Published and Accepted Papers


  • On the Continuity of Outcomes in a Monopoly Market.
    [Working Paper Version]
    Journal of Mathematical Economics, 2023

    Abstract

    A monopolist with a constant marginal cost faces an arbitrary nondecreasing and upper-semicontinuous demand function on \mathbb{R_+} that takes a value in {0,1} outside of a fixed compact interval. This paper derives topological properties of outcomes induced by this monopolist's optimal pricing problem. Specifically, the monopolist's optimal profit is continuous in the marginal cost and the demand (under the weak-* topology); the optimal price and output correspondences are upper-hemicontinuous in the marginal cost and the demand; and the consumer surplus is upper (lower)-semicontinuous when the monopolist charges the lowest (highest) optimal price.

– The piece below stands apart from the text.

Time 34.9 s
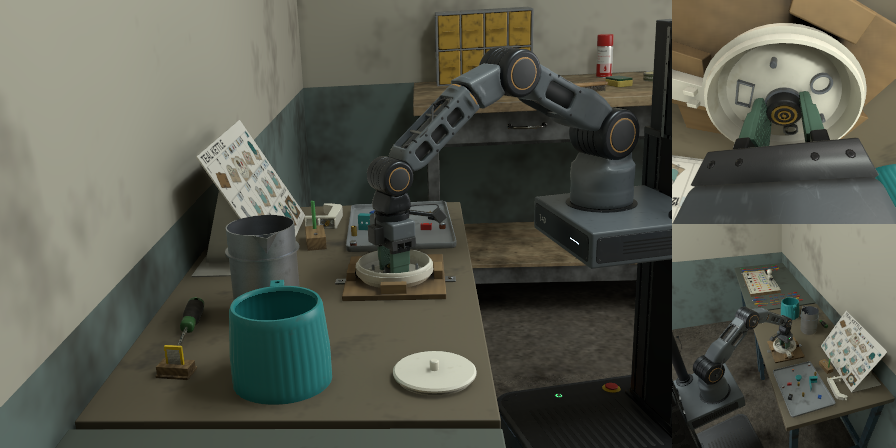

These results further imply similar topological properties of outcomes in settings that feature either second-degree price discrimination or third-degree price discrimination.
  • Regulating Oligopolistic Competition. (with Alex Zentefis)
    [Working Paper Version]
    Journal of Economic Theory, 2023
    Abstract

    We consider the problem of how to regulate an oligopoly when firms have private information about their costs. In the environment, consumers make discrete choices over goods, and minimal structure is placed on the manner in which firms compete. In the optimal regulatory policy, firms compete on price margins, and based on firms' prices, the regulator charges them taxes or give them subsidies, and imposes on each firm a ``yardstick'' price cap that depends on the posted prices of competing firms.

  • Selling Consumer Data for Profit: Optimal Market-Segmentation Design and its Consequences.
    [Online Appendix] [Working Paper Version]
    American Economic Review, 2022.
    Abstract

    A data broker sells market segmentations to a producer with private cost who sells a product to a unit mass of consumers. This paper characterizes the revenue-maximizing mechanisms for the data broker. Every optimal mechanism induces quasi-perfect price discrimination---all the consumers with values above a cost-dependent cutoff buy by paying their values while the rest of consumers do not buy. The characterization implies that market outcomes remain unchanged even if the data broker becomes more powerful---either by gaining the ability to sell access to consumers or by becoming a retailer who purchases the product and sells to the consumers exclusively.
  • Efficient Demands in a Multi-Product Monopoly.
    [Working Paper Version]
    Journal of Economic Theory
    , 2021.
     
    Abstract

    This paper characterizes the efficient market demands among those with a fixed surplus level in a multi-product monopoly, where the monopolist is able to produce a continuum of quality-differentiated products with a cost function that is convex in quality. We show that any efficient market demand must be affine-unit-elastic. This further reduces the problem of characterizing the efficient frontier to a finite dimensional constraint optimization problem. From this characterization, it follows that deadweight losses are positive even under efficient demands; that both consumer surplus and total welfare are nonmonotonic in cost; and that the monopolist sells at most two distinct quality levels under any efficient market demand.

Short Notes


  • A Note on Generating Arbitrary Joint Distributions Using Partitions.  Abstract
    Consider a probability space (\Theta,\mathcal{F},\mathbb{P}), two standard Borel spaces (V,\mathcal{V}), (S,\mathcal{S}), and a random variable \mathbf{V}:\Theta \to V. This note shows that for any probability measure \mu \in \Delta(V \times S, \mathcal{V}\otimes \mathcal{S}) with \mathrm{marg}_V \mu=\mathbb{P}\circ\mathbf{V}^{-1}, there exists a random variable \mathbf{S}:\Theta \to S such that (\mathbf{V},\mathbf{S}) has law \mu, provided that (\Theta,\mathcal{F}) is rich relative to \mathbf{V}. This result has applications in generating market segmentations using consumer characteristics; segmenting the residual demand by only partitioning the consumers according their values in a multi-firm, multi-product setting; and connects back to well known results in information economics.